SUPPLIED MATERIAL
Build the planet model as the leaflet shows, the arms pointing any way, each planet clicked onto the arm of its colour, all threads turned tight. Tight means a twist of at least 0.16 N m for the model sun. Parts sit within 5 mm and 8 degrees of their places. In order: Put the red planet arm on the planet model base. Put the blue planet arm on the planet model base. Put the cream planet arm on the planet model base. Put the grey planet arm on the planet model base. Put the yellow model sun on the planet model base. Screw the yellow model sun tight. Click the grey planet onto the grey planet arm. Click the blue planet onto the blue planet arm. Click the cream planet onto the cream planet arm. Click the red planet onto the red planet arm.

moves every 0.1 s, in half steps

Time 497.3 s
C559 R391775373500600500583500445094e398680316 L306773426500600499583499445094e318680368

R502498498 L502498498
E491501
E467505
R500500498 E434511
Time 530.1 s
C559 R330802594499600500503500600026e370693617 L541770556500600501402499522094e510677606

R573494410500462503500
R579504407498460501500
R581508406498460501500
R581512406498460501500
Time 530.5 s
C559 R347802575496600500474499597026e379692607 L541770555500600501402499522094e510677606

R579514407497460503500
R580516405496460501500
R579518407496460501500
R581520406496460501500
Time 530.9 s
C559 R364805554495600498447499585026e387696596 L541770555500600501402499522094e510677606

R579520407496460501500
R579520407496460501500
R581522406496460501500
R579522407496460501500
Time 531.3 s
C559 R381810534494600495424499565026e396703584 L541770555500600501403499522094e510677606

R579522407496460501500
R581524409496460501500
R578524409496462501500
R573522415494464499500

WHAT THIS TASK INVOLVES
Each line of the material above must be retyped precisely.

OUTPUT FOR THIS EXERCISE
Build the planet model as the leaflet shows, the arms pointing any way, each planet clicked onto the arm of its colour, all threads turned tight. Tight means a twist of at least 0.16 N m for the model sun. Parts sit within 5 mm and 8 degrees of their places. In order: Put the red planet arm on the planet model base. Put the blue planet arm on the planet model base. Put the cream planet arm on the planet model base. Put the grey planet arm on the planet model base. Put the yellow model sun on the planet model base. Screw the yellow model sun tight. Click the grey planet onto the grey planet arm. Click the blue planet onto the blue planet arm. Click the cream planet onto the cream planet arm. Click the red planet onto the red planet arm.

moves every 0.1 s, in half steps

Time 497.3 s
C559 R391775373500600500583500445094e398680316 L306773426500600499583499445094e318680368

R502498498 L502498498
E491501
E467505
R500500498 E434511
Time 530.1 s
C559 R330802594499600500503500600026e370693617 L541770556500600501402499522094e510677606

R573494410500462503500
R579504407498460501500
R581508406498460501500
R581512406498460501500
Time 530.5 s
C559 R347802575496600500474499597026e379692607 L541770555500600501402499522094e510677606

R579514407497460503500
R580516405496460501500
R579518407496460501500
R581520406496460501500
Time 530.9 s
C559 R364805554495600498447499585026e387696596 L541770555500600501402499522094e510677606

R579520407496460501500
R579520407496460501500
R581522406496460501500
R579522407496460501500
Time 531.3 s
C559 R381810534494600495424499565026e396703584 L541770555500600501403499522094e510677606

R579522407496460501500
R581524409496460501500
R578524409496462501500
R573522415494464499500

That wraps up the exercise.